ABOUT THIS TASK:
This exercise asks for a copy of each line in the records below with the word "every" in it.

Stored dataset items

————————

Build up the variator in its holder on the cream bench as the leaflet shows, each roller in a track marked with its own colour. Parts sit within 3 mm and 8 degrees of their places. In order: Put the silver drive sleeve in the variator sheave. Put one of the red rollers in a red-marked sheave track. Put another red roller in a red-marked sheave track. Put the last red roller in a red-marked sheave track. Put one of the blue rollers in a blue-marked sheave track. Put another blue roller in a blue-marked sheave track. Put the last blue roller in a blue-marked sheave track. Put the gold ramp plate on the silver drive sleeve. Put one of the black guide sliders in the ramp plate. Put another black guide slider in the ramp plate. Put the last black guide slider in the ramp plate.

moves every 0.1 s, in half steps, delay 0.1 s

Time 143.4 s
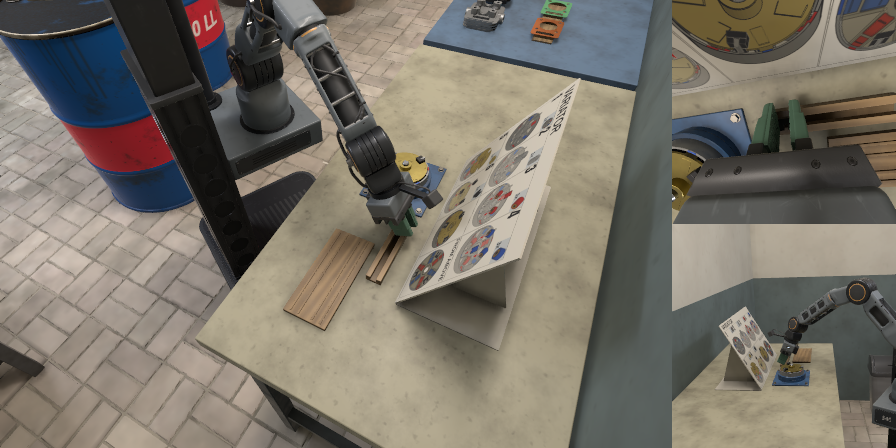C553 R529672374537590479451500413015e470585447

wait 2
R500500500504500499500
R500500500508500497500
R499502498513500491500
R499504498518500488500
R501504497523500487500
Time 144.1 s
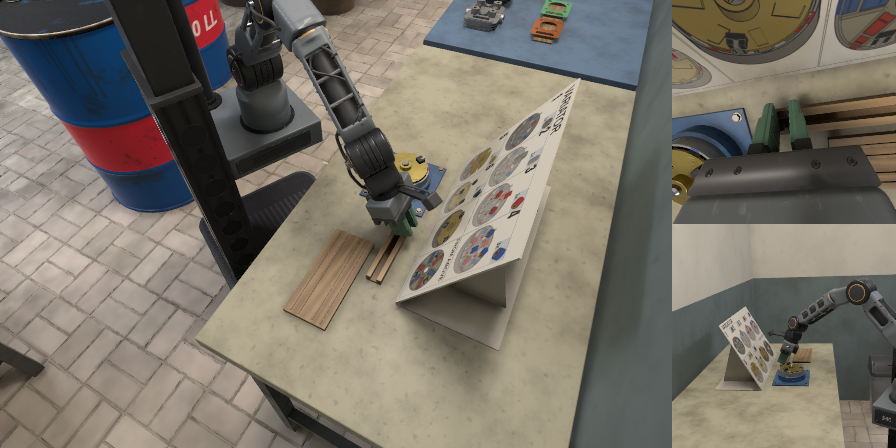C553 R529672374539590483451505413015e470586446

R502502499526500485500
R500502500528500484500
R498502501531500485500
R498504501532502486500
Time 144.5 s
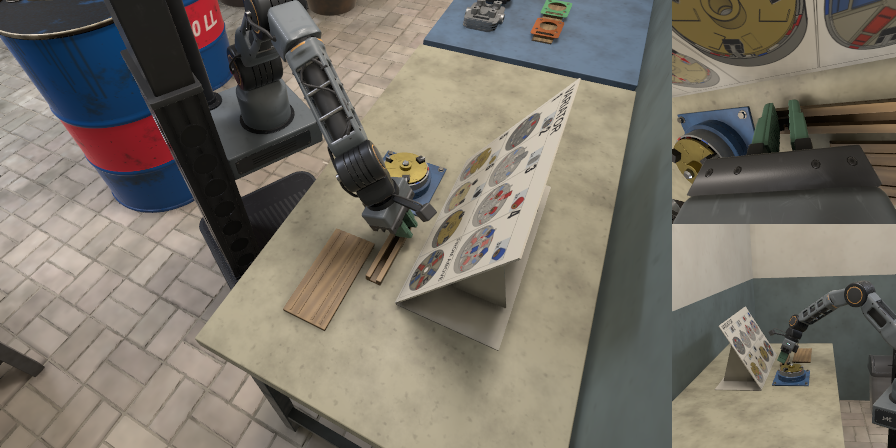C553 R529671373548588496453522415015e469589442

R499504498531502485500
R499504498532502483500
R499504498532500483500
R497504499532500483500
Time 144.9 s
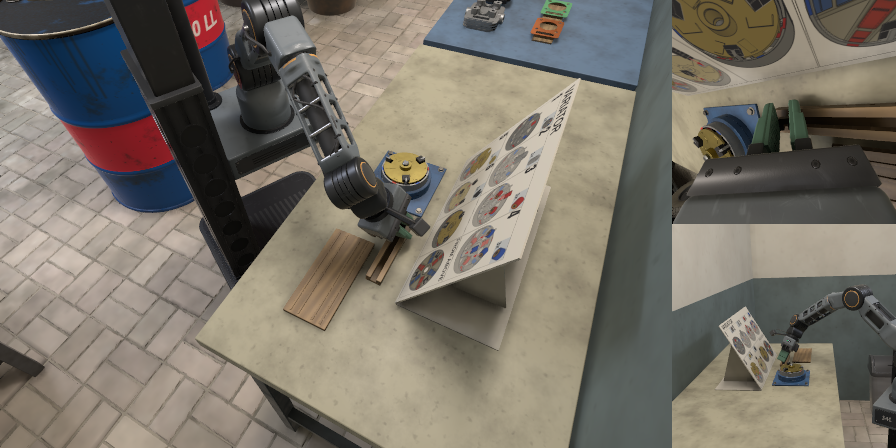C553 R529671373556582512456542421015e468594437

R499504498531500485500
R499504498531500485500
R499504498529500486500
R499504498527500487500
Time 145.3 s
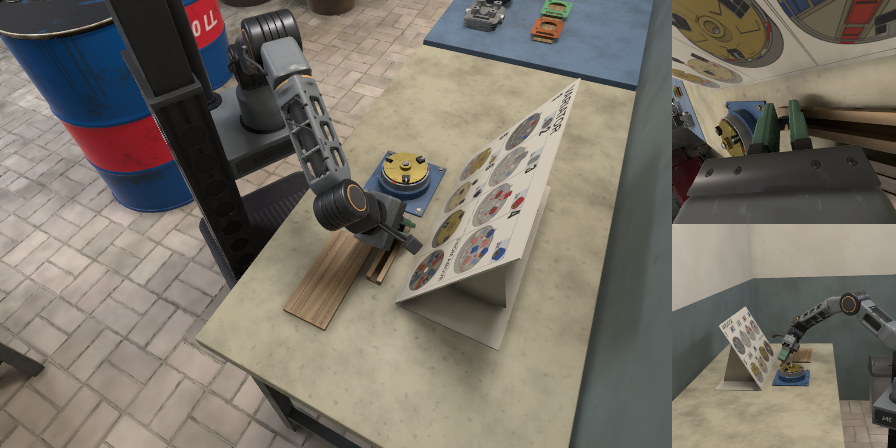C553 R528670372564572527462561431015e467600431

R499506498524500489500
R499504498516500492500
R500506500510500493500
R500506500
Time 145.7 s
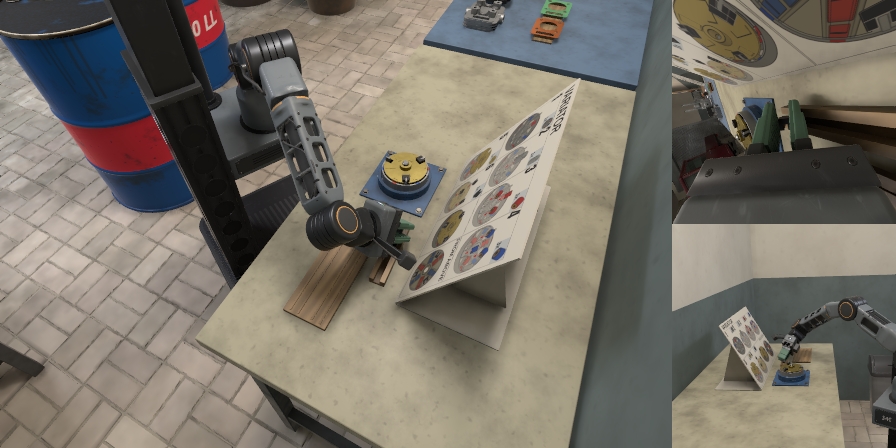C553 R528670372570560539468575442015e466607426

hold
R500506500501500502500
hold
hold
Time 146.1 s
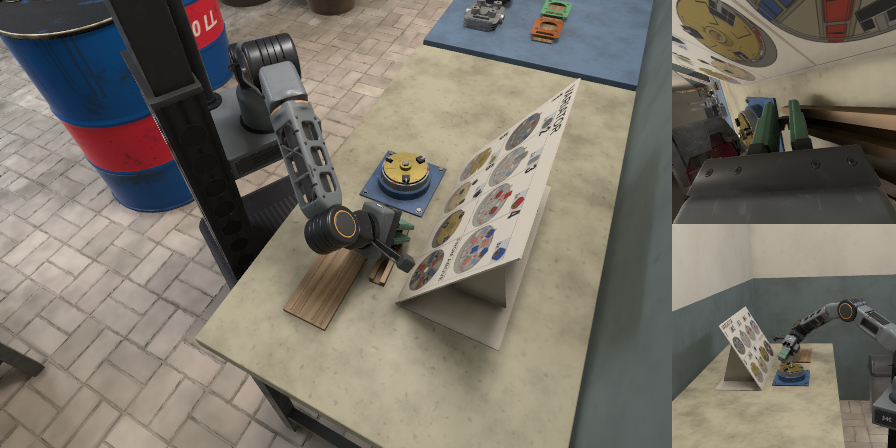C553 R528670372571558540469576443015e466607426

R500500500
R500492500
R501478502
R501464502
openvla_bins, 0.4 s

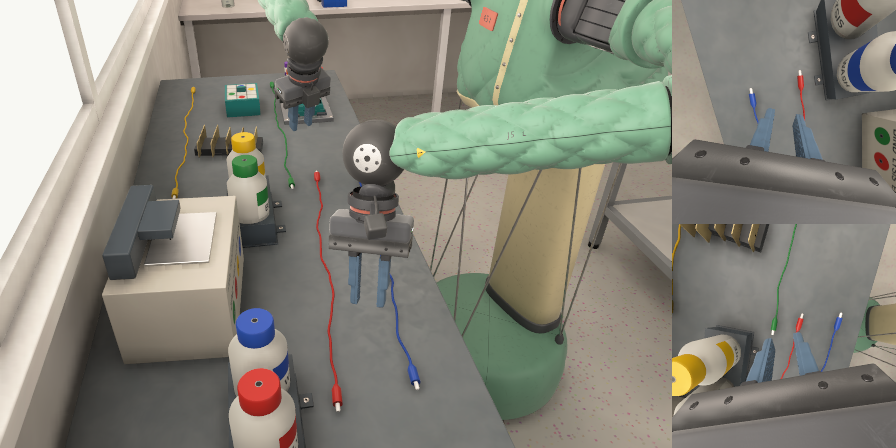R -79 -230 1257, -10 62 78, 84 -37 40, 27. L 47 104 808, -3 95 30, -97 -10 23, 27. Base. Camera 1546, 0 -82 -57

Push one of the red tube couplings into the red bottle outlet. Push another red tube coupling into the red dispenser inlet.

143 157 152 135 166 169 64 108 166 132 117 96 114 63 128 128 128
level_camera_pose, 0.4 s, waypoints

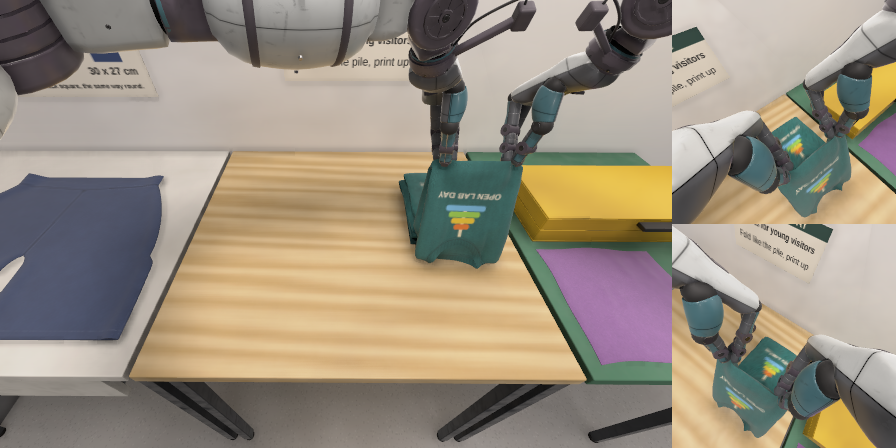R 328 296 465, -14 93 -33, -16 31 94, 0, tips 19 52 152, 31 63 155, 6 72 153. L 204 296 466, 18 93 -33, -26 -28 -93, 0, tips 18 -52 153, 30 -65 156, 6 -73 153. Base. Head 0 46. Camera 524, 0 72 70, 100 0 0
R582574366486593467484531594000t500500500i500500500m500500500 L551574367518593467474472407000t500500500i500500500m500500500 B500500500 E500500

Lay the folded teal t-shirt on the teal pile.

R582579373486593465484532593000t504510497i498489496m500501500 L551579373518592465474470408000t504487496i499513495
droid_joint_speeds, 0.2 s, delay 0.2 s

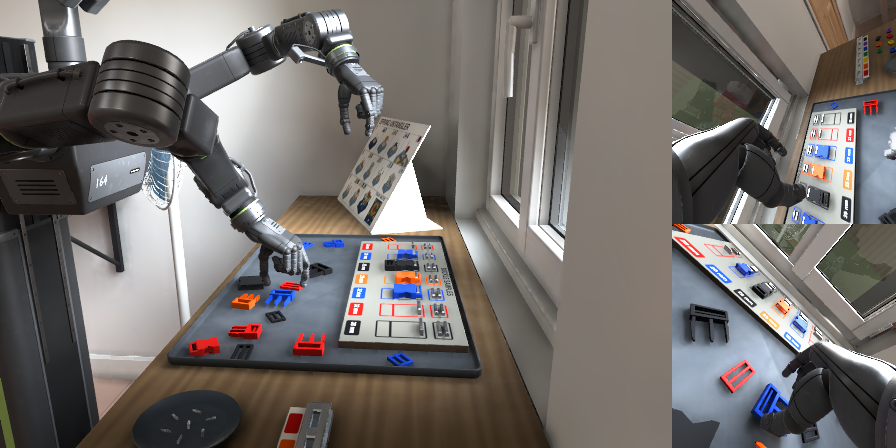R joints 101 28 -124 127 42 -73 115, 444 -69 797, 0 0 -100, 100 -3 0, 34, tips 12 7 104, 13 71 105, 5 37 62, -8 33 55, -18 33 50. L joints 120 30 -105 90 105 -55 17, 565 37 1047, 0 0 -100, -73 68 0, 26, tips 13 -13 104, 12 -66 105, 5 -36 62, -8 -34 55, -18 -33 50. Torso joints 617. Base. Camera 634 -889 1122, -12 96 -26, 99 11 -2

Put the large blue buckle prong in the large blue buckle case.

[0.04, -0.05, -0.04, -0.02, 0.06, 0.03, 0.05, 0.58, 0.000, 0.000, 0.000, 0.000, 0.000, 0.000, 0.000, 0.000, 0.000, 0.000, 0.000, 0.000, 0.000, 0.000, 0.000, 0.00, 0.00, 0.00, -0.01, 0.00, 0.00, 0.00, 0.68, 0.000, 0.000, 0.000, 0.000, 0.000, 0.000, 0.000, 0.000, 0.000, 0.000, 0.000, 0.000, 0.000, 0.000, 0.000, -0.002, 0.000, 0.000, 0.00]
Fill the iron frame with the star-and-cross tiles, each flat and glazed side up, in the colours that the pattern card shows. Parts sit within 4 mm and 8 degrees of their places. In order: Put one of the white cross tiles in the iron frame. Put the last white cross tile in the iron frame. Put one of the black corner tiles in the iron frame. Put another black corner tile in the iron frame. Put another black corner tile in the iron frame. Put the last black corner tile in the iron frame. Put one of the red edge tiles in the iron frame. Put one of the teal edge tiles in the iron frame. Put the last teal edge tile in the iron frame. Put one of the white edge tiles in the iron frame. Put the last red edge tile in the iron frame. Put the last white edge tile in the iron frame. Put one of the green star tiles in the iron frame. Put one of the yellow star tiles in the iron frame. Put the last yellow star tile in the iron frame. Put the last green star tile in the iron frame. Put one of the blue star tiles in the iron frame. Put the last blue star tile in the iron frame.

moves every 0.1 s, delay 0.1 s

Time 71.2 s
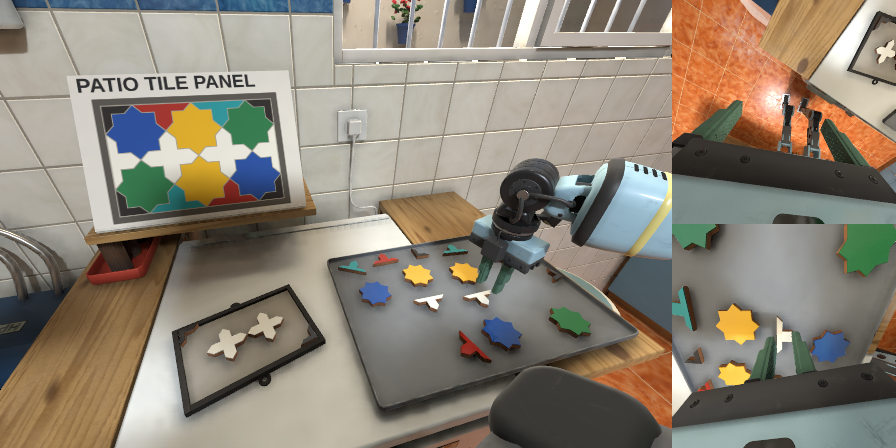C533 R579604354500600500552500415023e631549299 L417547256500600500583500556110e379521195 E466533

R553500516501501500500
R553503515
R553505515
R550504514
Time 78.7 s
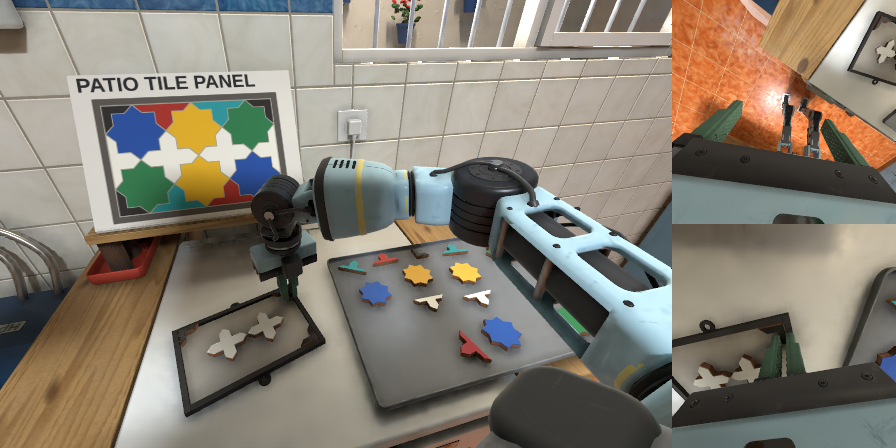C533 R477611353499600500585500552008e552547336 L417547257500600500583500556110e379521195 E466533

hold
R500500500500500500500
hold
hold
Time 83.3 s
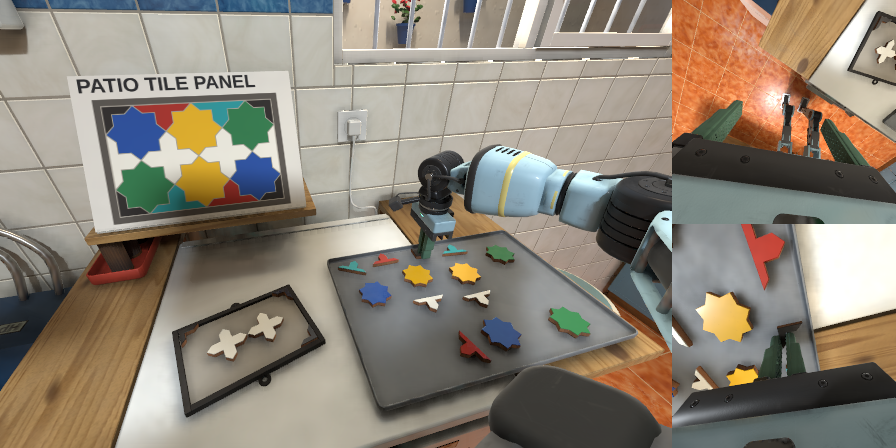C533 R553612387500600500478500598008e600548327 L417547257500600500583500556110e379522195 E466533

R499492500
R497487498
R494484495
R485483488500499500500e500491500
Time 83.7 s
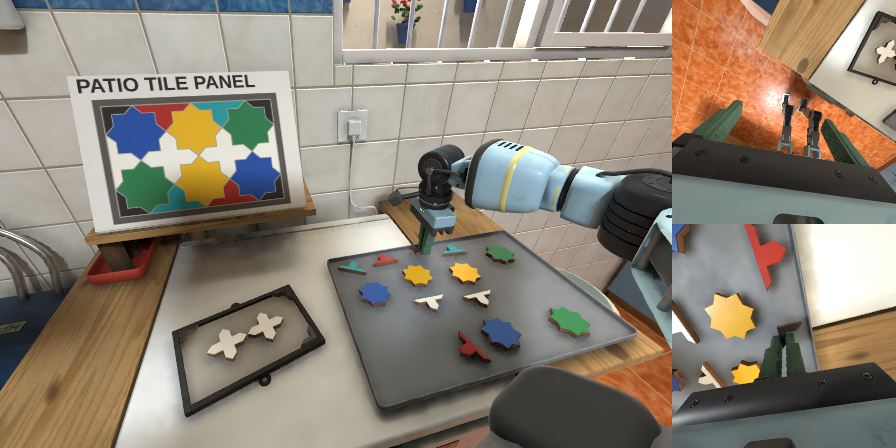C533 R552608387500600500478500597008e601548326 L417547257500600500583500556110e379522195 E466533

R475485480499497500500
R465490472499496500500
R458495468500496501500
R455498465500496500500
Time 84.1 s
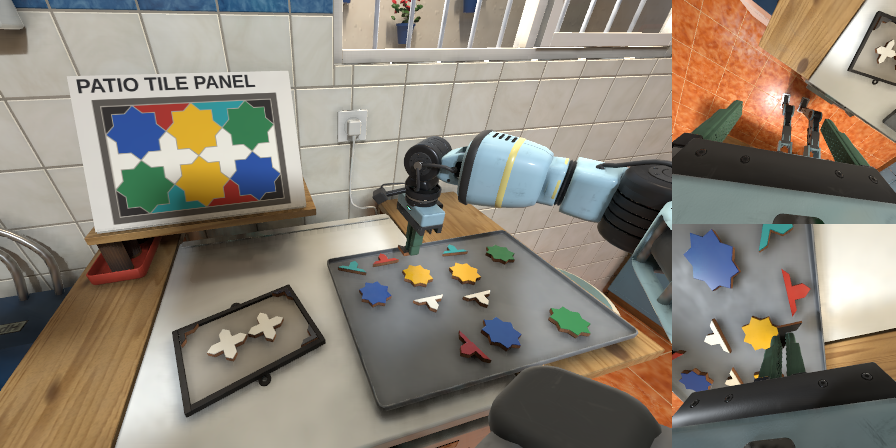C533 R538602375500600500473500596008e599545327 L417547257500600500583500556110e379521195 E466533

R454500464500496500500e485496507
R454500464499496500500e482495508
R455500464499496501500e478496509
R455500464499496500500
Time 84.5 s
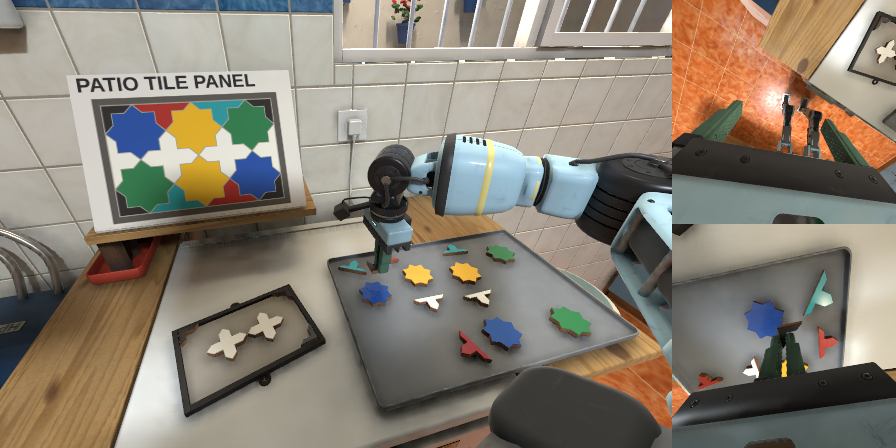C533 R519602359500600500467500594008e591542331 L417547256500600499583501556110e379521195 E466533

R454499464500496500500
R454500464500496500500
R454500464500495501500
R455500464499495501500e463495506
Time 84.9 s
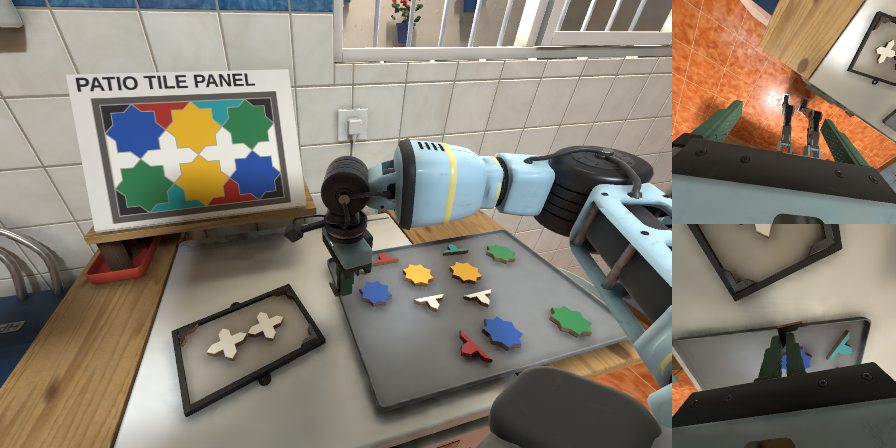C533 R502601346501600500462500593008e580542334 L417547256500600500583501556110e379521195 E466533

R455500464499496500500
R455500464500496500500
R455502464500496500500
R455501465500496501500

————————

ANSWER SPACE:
moves every 0.1 s, in half steps, delay 0.1 s
moves every 0.1 s, delay 0.1 s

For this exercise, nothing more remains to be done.